Data shape conventions

Data shape language choice

Title: Data shape language choice

Identifier DSC-R1

Statement:

The data shapes shall be expressed in SHACL.

Description:

There are various languages allowing for data shape expression and thus define validation rules for RDF data. Among the executable ones, the most well-known are SHACL [shacl] and ShEx [shex]. We are aware that a strong community of practice exists for ShEx. However, as SHACL is a W3C standard, we strongly recommend using it.

Loose versus rigid constraints

Title: Loose versus rigid constraints

Identifier DSC-R2

Statement:

In a Core Vocabulary, then the data shape constraints shall be as loose as possible, i.e., permissive, while in an Application Profile, the data shape constraints shall be as rigid as necessary, i.e. restrictive.

Description:

The Core Vocabularies are intended for a broad reuse and are concerned with establishing the concepts. This is addressed by the ontology artefact. Optionally it may be accompanied by a minimal set of data shape constraints expressing general domain limitations. For example, it may be already defined in the Core Vocabulary that a class cannot be instantiated without certain mandatory properties or that a declared property shall be used only with values from a pre-established controlled vocabulary. If a data shape artefact is provided, then any Application Profile reusing the Core Vocabulary shall not only import the ontology, but the data shapes as well.

The Application Profiles are usually intended for narrower use cases and mostly are concerned with setting restrictions on the way reused vocabulary ought to be used. It is a good practice to make such restrictions as restrictive as necessary but still provide space for variation as it typically occurs in practice. This is even more important when an Application Profile is conceived as reusable in other Application Profiles.

Examples:

Consider DCAT-AP, for example. It is an Application Profile on top of the DCAT vocabulary, but other more specific Application Profiles are still created on top of it (e.g., DCAT-AP CH, DCAT-AP DE, DCAT-AP NO, etc.)

Open and Closed world assumptions

Title: Open and Closed world assumptions

Identifier DSC-R3

Statement:

The data instantiating a core model may be fragmented across information systems. For representation purposes, open-world assumptions shall be adopted, and for validation purposes, a closed-world assumption shall be adopted.

Description:

Operations on the data, such as automated reasoning and validation, are impacted by what is assumed about its completeness. If it is considered complete, then we say that we operate under the closed-world assumption; otherwise, in the cases of continually evolving and distributed data (that is more in line with reality), the data is considered possibly incomplete, and we say that operating is under the open-world assumption.

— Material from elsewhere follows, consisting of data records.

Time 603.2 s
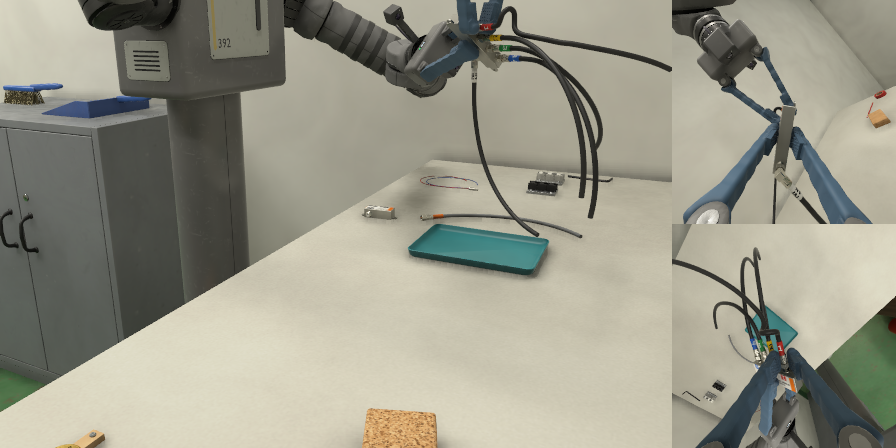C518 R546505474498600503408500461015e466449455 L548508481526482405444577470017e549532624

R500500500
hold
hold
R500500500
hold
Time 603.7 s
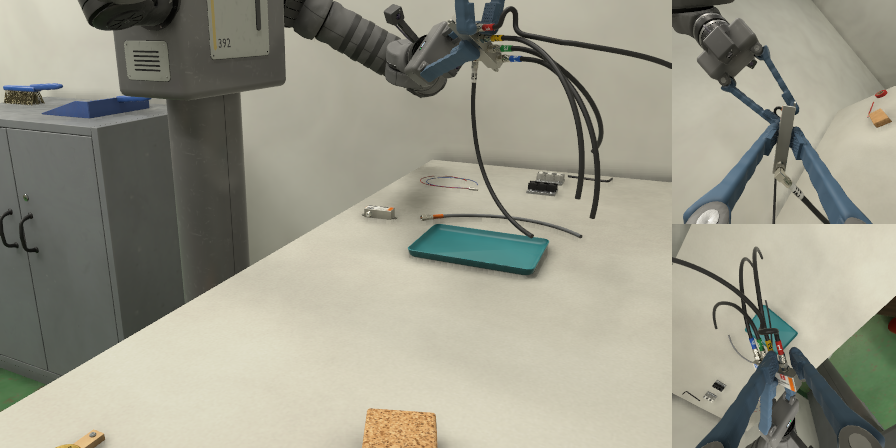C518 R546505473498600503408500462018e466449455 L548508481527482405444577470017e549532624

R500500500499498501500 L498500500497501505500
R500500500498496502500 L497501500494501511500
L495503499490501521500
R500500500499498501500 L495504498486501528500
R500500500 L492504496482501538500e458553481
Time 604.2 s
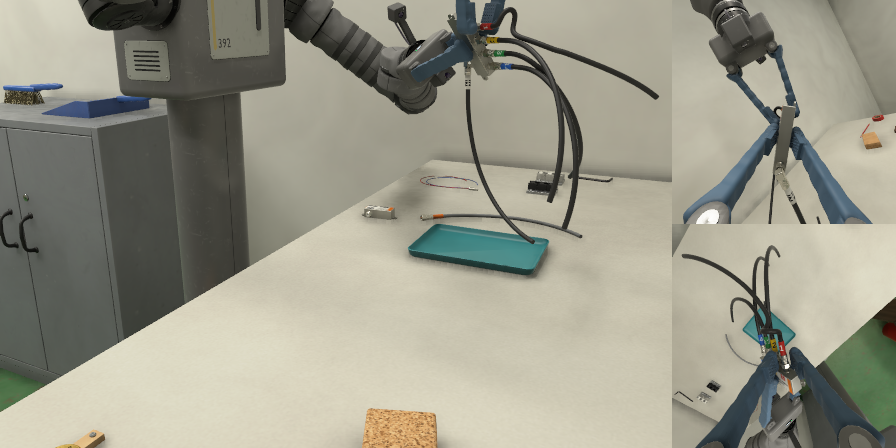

Under the closed-world assumption, it is presumed that a true statement is also known to be true. Therefore, conversely, what is not currently known to be true, is false [reiter81]. The opposite of the closed-world assumption is the open-world assumption stating that lack of knowledge does not imply falsity. The truth value of a statement may be true despite whether or not it is known to be true.

This means that when validating, the data must be considered complete to assess whether it fulfils the imposed constraints or recommended shapes. Therefore, everything that is not known to be true must be considered false.

This may have an impact, especially for larger vocabularies (such as the eProcurement ontology), on how the data shapes are organised. As data shapes may be used to suggest how the data may be fragmented and how it shall not.

Shape definitions

Title: Shape definitions

Identifier DSC-R4

Statement:

Each ontology class shall be mirrored by a sh:NodeShape. The property constraints may be embedded (contextualised) within node shapes or defined as freestanding.

Description:

When generating SHACL shapes, it is a good practice to create a node shape for each class in the Conceptual Model and, within it, a property shape for each property of that class. If the property shapes are defined within the node shapes (rather than freestanding), then we mirror the structure depicted in the Conceptual Model. Doing so is intuitive for the readers, the resulting constraint definitions are organically integrated, and the maintenance costs are decreased.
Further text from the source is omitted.